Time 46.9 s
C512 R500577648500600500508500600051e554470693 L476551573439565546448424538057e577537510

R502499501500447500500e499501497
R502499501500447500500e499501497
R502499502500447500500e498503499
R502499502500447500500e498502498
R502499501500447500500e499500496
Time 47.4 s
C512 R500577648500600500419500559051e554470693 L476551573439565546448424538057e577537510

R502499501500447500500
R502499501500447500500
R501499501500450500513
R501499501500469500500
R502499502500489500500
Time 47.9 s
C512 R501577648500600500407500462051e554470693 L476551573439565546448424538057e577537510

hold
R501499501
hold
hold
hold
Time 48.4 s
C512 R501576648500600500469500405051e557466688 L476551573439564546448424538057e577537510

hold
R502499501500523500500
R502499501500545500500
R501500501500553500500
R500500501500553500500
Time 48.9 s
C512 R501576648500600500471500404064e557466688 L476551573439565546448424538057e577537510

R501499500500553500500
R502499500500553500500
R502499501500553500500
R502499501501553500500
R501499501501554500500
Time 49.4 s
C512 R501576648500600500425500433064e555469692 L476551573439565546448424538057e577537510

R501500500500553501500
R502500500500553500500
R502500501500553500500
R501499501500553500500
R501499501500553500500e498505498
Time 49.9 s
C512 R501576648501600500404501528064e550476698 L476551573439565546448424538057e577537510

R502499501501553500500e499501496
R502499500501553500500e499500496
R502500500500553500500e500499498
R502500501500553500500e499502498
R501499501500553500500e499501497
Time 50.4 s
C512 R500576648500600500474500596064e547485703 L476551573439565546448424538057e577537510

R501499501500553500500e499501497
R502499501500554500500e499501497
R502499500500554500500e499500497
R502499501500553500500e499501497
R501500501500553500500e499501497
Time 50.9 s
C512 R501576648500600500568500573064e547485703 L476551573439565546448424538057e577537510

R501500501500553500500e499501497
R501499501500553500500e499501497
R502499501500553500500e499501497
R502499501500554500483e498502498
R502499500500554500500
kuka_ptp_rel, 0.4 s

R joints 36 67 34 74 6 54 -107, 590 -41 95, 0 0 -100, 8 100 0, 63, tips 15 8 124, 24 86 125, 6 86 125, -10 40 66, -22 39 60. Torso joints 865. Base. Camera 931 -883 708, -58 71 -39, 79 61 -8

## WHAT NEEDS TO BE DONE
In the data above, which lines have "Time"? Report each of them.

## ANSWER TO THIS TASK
Time 46.9 s
Time 47.4 s
Time 47.9 s
Time 48.4 s
Time 48.9 s
Time 49.4 s
Time 49.9 s
Time 50.4 s
Time 50.9 s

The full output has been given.